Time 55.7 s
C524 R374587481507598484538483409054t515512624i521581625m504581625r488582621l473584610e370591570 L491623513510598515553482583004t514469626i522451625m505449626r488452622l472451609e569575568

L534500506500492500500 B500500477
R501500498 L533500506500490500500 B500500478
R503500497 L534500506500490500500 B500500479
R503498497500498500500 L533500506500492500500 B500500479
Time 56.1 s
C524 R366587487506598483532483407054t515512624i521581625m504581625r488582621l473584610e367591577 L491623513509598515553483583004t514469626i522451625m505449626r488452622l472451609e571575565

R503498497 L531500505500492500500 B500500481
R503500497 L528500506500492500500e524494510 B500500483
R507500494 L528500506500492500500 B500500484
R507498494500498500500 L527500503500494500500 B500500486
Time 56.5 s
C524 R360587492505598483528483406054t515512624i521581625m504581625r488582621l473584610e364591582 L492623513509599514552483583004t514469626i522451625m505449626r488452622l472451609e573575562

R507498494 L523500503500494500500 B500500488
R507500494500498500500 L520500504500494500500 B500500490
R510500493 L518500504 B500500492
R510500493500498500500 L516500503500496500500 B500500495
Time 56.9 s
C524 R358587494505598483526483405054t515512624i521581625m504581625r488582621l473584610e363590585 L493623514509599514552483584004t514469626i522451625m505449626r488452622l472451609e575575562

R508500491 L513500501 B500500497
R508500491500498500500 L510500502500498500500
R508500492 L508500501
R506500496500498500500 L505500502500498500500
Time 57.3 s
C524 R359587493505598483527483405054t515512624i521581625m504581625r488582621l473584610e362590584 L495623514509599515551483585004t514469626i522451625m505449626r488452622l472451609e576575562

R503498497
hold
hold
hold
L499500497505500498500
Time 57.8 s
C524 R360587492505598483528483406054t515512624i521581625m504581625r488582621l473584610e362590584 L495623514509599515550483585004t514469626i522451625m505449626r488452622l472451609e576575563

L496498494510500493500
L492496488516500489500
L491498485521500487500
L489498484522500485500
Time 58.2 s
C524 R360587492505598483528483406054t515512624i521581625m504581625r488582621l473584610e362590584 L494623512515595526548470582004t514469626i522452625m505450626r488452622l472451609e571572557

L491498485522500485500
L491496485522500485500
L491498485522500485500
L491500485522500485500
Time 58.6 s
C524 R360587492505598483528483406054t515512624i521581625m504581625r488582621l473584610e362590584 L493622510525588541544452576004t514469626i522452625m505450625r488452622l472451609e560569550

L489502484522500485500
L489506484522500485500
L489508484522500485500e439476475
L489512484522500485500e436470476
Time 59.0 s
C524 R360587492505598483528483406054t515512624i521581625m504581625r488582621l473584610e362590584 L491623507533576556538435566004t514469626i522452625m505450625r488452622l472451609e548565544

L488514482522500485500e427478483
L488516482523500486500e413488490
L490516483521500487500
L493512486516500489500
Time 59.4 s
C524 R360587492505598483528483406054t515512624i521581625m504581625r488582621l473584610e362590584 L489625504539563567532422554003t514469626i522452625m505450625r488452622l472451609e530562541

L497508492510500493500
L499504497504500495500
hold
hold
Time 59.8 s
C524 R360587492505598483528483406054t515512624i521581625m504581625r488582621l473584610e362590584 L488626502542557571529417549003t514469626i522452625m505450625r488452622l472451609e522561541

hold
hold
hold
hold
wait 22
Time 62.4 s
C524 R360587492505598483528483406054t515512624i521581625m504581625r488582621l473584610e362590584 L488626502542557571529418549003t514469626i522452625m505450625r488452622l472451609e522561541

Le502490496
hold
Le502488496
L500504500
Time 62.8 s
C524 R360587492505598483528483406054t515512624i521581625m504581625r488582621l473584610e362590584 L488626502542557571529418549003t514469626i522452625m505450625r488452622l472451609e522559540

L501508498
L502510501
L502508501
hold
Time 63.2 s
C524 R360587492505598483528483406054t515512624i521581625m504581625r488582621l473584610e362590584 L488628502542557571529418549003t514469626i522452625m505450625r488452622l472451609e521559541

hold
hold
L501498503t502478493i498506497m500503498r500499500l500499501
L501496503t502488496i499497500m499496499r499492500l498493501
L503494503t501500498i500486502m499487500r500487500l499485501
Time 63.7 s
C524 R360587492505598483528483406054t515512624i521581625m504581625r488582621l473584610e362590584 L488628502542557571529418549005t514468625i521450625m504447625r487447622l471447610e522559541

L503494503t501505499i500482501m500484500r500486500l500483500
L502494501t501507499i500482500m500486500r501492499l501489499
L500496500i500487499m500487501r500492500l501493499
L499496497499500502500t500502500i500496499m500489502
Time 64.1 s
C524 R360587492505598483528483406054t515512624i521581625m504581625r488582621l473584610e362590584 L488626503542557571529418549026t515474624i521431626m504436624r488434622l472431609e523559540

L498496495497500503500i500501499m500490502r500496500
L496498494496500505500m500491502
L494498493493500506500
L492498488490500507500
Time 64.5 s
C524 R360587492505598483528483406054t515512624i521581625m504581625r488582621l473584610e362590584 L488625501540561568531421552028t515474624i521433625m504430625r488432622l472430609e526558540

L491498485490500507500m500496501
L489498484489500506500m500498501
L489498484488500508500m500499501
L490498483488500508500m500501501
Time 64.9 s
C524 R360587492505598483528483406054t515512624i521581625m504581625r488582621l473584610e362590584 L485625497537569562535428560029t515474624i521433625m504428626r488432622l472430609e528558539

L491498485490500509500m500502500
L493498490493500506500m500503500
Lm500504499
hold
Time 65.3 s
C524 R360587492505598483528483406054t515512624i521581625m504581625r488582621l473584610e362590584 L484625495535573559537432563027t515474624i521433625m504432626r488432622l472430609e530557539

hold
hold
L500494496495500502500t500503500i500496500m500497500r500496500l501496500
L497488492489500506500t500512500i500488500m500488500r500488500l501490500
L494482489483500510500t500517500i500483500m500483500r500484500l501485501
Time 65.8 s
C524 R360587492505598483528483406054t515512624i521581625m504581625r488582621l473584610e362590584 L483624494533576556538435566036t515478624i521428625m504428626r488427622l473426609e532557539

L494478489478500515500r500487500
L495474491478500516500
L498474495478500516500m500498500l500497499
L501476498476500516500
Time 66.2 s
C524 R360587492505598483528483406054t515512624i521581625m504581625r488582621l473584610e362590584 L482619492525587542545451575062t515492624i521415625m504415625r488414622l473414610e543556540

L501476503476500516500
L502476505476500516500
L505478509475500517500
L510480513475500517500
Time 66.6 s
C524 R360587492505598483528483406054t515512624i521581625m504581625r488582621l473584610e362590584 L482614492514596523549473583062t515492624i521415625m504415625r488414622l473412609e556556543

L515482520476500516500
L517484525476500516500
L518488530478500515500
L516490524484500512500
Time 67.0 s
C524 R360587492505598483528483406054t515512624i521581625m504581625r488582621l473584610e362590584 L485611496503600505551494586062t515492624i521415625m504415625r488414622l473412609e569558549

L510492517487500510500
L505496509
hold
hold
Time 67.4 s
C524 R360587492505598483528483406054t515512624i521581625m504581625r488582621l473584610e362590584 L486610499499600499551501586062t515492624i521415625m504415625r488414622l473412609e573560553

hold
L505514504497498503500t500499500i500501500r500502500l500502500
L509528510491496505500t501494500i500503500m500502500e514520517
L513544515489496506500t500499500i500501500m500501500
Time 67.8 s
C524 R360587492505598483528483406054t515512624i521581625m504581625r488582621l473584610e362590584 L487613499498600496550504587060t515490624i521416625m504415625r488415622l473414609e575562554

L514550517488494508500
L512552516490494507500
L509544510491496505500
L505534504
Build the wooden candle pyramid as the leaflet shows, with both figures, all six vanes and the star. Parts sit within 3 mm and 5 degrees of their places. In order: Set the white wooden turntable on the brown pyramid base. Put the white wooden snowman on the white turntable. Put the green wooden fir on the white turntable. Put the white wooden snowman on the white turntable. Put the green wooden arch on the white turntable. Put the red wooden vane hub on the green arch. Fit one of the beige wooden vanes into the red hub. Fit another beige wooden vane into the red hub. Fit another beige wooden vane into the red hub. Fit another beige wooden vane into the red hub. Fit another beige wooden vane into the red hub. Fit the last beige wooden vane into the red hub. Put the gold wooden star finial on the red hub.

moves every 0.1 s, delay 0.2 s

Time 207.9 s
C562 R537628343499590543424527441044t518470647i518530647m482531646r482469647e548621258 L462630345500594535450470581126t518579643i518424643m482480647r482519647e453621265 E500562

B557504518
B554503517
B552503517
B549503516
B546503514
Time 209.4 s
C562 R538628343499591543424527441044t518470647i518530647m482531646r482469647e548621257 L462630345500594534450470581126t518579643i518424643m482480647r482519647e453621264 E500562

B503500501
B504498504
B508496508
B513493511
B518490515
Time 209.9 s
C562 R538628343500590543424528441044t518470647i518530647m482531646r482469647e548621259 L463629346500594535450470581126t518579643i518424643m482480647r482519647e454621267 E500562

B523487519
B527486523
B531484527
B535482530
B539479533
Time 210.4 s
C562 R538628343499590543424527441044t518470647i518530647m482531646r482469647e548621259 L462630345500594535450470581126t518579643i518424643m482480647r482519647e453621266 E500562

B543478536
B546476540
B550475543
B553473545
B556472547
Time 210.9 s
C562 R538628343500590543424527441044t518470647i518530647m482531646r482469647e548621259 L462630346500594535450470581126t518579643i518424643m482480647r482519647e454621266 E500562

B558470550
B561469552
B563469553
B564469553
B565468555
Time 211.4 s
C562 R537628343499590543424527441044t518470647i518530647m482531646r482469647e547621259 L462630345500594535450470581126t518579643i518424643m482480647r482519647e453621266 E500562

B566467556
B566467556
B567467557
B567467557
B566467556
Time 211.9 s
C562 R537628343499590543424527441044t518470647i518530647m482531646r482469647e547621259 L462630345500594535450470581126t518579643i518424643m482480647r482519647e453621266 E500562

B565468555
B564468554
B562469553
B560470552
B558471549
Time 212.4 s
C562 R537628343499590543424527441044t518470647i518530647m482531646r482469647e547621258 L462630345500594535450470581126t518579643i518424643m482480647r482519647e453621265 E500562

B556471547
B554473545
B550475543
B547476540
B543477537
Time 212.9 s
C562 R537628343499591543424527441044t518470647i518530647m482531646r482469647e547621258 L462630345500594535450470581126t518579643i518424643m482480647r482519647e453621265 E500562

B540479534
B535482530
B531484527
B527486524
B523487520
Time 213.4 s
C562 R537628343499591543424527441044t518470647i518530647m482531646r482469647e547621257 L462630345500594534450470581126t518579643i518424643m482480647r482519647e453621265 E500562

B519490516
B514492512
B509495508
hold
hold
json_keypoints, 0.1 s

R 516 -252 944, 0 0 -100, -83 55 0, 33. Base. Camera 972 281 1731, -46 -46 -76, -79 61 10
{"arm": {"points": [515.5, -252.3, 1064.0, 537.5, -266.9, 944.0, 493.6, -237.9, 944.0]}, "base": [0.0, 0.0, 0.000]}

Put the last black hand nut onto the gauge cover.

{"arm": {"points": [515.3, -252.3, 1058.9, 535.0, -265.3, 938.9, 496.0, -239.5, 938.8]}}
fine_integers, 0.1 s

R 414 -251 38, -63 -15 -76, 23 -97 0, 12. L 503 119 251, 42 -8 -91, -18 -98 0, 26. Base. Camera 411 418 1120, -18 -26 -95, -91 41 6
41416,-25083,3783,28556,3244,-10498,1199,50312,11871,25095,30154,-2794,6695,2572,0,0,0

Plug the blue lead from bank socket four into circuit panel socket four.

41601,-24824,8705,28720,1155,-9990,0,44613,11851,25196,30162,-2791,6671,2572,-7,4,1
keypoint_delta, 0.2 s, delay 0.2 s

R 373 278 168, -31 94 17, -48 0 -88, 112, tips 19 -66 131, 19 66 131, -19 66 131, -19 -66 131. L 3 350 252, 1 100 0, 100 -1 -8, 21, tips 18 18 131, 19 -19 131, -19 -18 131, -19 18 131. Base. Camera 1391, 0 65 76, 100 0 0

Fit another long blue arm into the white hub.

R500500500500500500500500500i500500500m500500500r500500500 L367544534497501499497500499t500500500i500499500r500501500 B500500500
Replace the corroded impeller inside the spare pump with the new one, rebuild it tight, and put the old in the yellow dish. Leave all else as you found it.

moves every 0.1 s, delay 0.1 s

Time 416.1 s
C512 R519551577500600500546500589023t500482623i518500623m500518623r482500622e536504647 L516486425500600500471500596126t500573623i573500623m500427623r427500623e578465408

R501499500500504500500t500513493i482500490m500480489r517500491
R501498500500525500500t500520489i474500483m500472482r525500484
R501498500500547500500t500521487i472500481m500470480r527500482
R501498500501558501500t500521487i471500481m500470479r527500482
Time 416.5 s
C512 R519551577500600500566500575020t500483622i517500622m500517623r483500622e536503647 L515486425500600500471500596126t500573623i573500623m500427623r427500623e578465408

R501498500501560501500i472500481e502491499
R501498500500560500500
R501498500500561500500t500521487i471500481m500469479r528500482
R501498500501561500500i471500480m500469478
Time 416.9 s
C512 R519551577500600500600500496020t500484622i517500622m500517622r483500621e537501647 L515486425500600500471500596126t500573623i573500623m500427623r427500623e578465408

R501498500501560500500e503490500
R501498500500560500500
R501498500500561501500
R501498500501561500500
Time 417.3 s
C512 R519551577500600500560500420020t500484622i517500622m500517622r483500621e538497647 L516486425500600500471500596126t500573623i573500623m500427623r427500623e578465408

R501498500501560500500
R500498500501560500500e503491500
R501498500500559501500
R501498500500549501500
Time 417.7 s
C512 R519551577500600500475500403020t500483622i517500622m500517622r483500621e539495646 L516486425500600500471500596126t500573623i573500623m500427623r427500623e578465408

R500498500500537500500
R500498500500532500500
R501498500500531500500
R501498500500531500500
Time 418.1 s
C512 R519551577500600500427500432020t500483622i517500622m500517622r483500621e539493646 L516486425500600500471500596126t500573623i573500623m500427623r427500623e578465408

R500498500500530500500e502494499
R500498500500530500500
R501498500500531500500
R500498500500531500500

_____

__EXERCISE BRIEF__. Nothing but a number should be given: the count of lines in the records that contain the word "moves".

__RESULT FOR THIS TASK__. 2